La sensación común ante esto fue que, no es que las mujeres deban cumplir una función en la calle, pero sí parece que falta un motivo para salir a la calle por su parte. Y la cuestión de ser madre es algo que estuvo patente a lo largo de todo el debate. Faltan más espacios para que los niños jueguen en el barrio. Y esto, junto al tema del colegio, son elementos que pueden ser herramientas de mediación para que las mujeres interactúen, ya que el patio de la escuela es el lugar por excelencia de encuentro de madres. El colegio público del barrio es una mezcla entre una cárcel y un gueto; la gente autóctona lleva a otros colegios a sus hijos, lo que provoca que solo estén allí los niños inmigrantes. Las acciones que se podrían llevar a cabo podrían ser en colaboración con la AMPA para evitar que se vea al colegio del barrio con prejuicios. Todas estábamos de acuerdo en que cualquier acción que se pretenda emprender debe ser desde lo colectivo, que tenga el elemento de cuidado, de proyecto común y con un tiempo pausado de gestación.
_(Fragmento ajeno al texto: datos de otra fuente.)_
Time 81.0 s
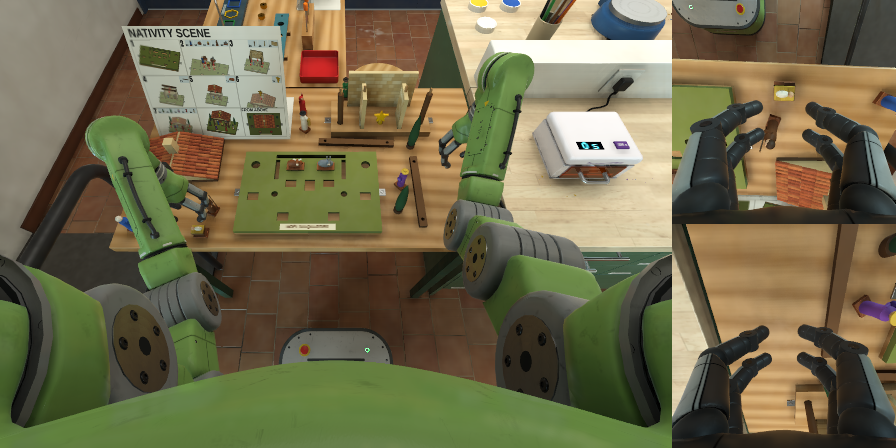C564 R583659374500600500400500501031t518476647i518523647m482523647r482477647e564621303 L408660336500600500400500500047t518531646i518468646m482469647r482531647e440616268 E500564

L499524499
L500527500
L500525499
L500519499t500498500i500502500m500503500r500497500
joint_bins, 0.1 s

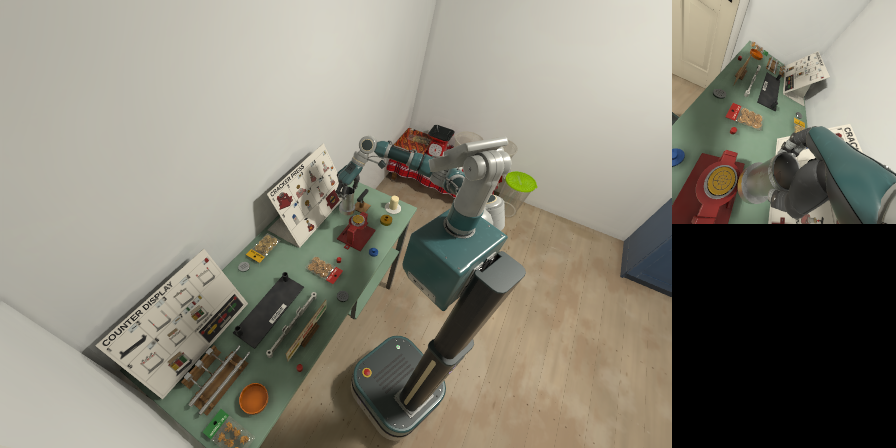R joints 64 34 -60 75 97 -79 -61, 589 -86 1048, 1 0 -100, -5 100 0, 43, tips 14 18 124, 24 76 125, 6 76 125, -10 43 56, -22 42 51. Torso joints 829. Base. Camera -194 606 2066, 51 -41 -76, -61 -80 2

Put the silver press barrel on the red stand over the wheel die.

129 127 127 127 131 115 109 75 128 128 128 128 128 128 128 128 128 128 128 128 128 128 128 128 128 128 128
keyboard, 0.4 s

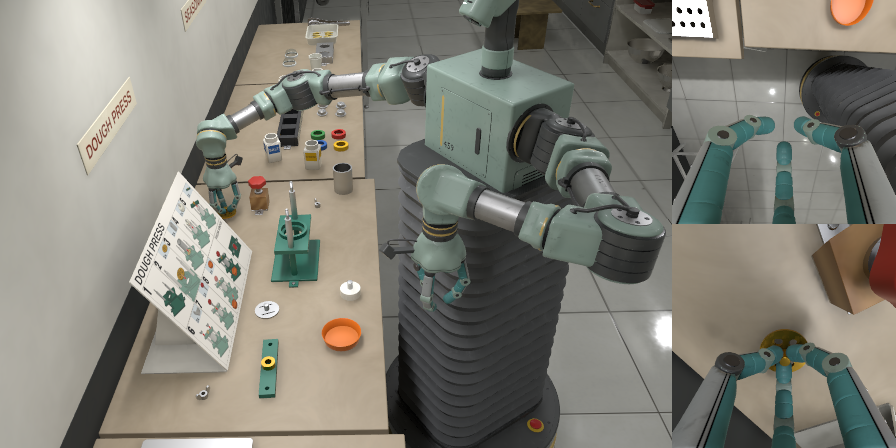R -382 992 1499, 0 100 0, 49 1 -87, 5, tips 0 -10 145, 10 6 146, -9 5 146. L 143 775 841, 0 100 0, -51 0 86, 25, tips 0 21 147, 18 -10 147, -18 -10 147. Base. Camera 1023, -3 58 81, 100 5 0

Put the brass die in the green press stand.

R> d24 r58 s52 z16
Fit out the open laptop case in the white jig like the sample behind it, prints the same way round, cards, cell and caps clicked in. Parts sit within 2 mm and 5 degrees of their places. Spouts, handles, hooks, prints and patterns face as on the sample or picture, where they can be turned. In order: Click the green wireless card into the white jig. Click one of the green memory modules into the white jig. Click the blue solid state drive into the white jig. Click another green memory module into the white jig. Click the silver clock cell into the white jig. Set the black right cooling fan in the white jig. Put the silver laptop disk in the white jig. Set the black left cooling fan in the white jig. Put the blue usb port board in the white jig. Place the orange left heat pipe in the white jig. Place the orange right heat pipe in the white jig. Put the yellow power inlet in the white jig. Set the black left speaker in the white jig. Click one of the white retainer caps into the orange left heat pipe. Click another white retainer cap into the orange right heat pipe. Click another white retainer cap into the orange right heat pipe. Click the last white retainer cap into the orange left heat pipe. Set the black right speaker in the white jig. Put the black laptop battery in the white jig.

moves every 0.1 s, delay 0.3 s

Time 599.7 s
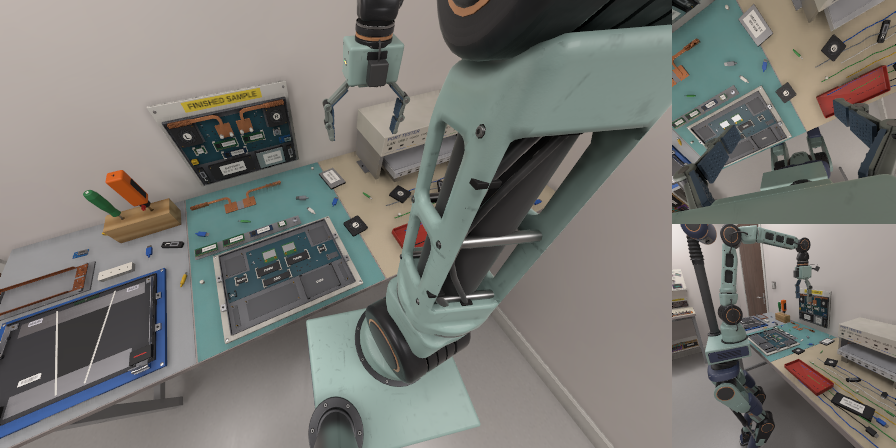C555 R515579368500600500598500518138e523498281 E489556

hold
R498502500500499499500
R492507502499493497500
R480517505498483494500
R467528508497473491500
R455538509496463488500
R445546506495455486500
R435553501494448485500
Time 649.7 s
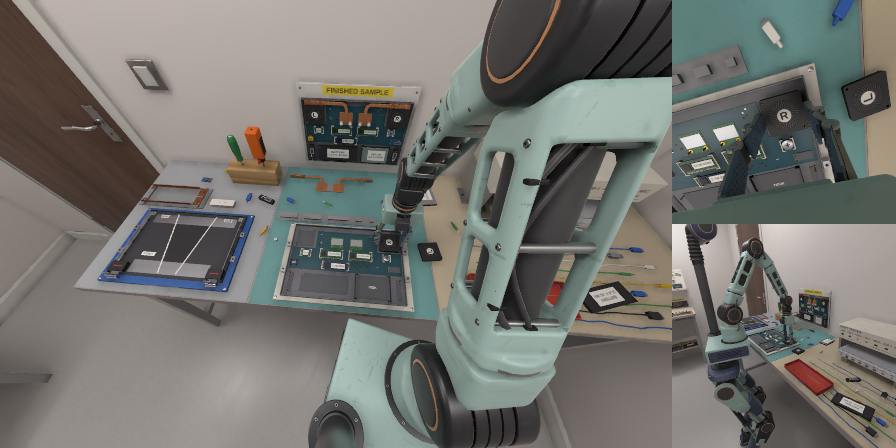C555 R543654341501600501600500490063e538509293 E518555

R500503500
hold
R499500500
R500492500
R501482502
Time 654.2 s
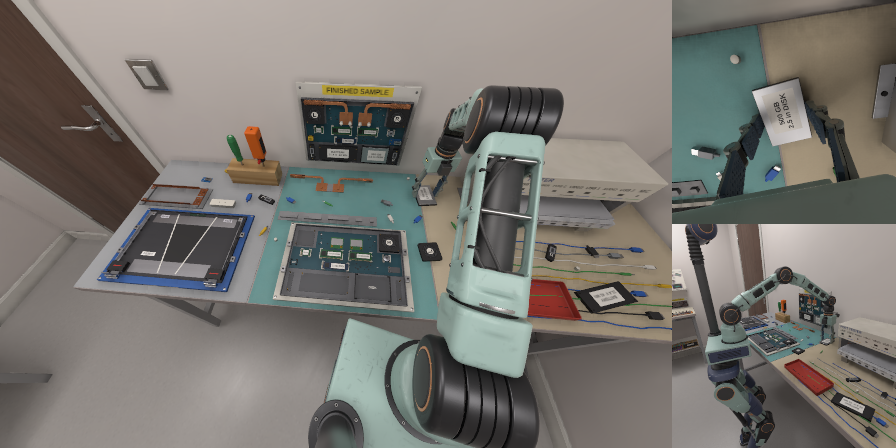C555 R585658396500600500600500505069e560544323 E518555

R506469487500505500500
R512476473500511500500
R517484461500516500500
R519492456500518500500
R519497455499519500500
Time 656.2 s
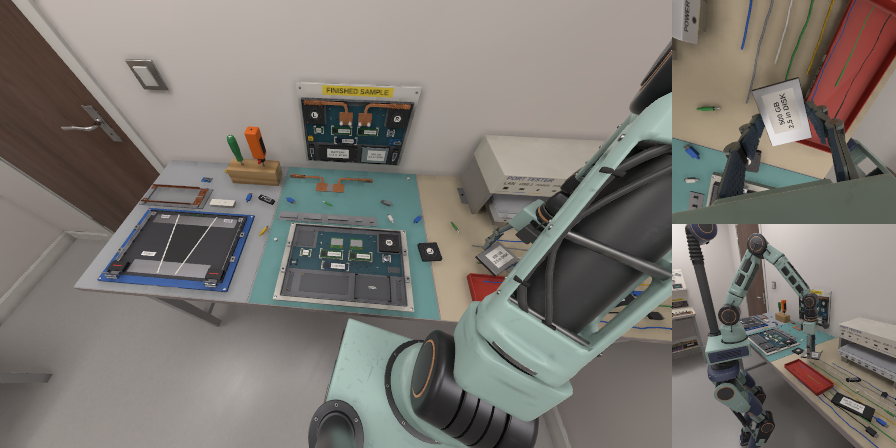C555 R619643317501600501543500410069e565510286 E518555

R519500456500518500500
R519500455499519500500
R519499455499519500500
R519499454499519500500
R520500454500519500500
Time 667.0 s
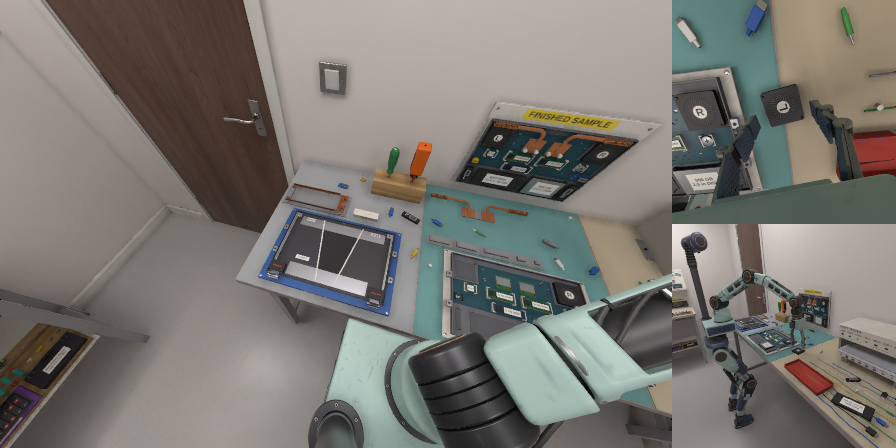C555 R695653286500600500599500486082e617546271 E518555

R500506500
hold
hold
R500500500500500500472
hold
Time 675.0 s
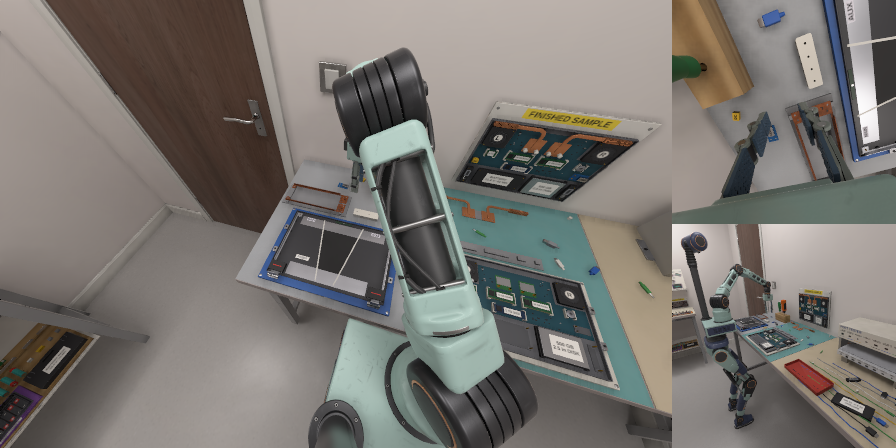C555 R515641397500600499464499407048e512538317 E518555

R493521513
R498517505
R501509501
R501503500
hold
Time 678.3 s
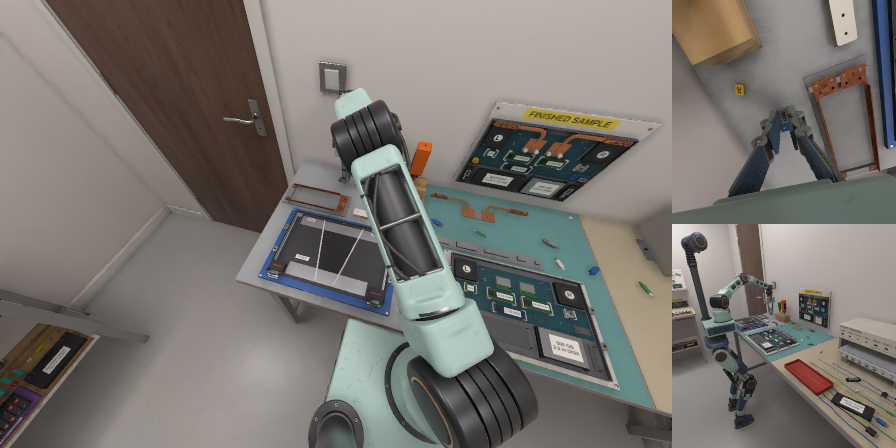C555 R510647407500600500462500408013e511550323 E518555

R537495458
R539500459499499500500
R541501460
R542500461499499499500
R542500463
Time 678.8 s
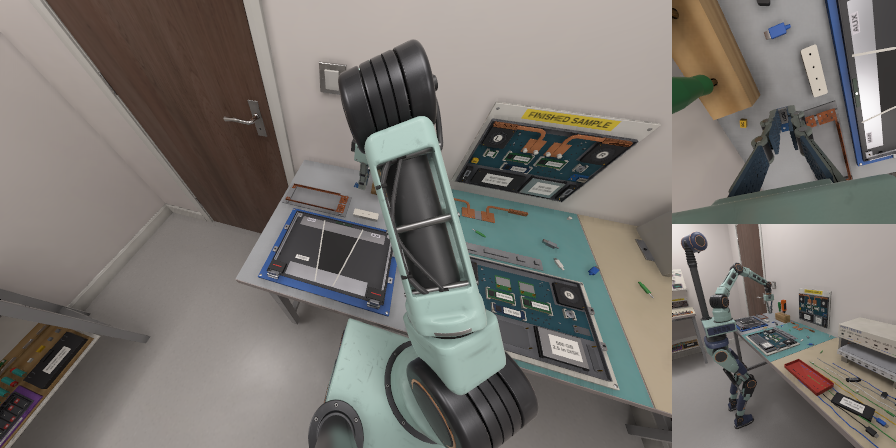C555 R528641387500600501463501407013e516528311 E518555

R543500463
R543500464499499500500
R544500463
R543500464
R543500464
Además de todo esto, el barrio, urbanísticamente, es incómodo, las aceras y calzadas están degradadas, siendo un gran problema para las personas en silla de ruedas o carritos de niño, lo que provoca que la infraestructura se convierta en una barrera a tener en cuenta. Por otra parte, la realidad económica y administrativa de las personas son otras de las barreras de gran calado. Muchas de ellas carecen permisos de residencia lo que provoca que a la vista de la institución no existan y no tengan ningún derecho social. Además, teniendo en cuenta que muchas de estas mujeres tienen que mantener a la familia con una situación económica muy delicada, el espacio público para ellas es algo que queda en un segundo plano porque su actividad se centra o en las tareas de cuidado o en el trabajo. Por eso la situación vital de estas mujeres se convierte en un elemento central a tener en cuenta en el problema; saber qué necesidades necesitan cubrir, qué elementos de su vida privada les impide salir, qué costumbres culturales tienen que las hace pasar más tiempo en casa o fuera del barrio, son preguntas que hay que plantear. En definitiva, la opinión común es que es necesario preguntarles a ellas directamente, a las protagonistas, preguntar sin miedo en un ambiente cómodo para ellas sobre lo que quieren y lo que necesitan. Eso aportaría mucha luz al reto.

En conclusión, el debate transcurrió de forma muy armónica, obteniendo una perspectiva muy concreta de cuál es el problema y aunque no se llegó a una decisión como tal, si pudimos construir entre todas un mapa de por dónde anda la solución al reto. La idea final que todas nos llevamos en mente fue que el uso desigual del espacio público de este barrio es un claro reflejo de la realidad del barrio, marcado por la desigualdad y la exclusión social.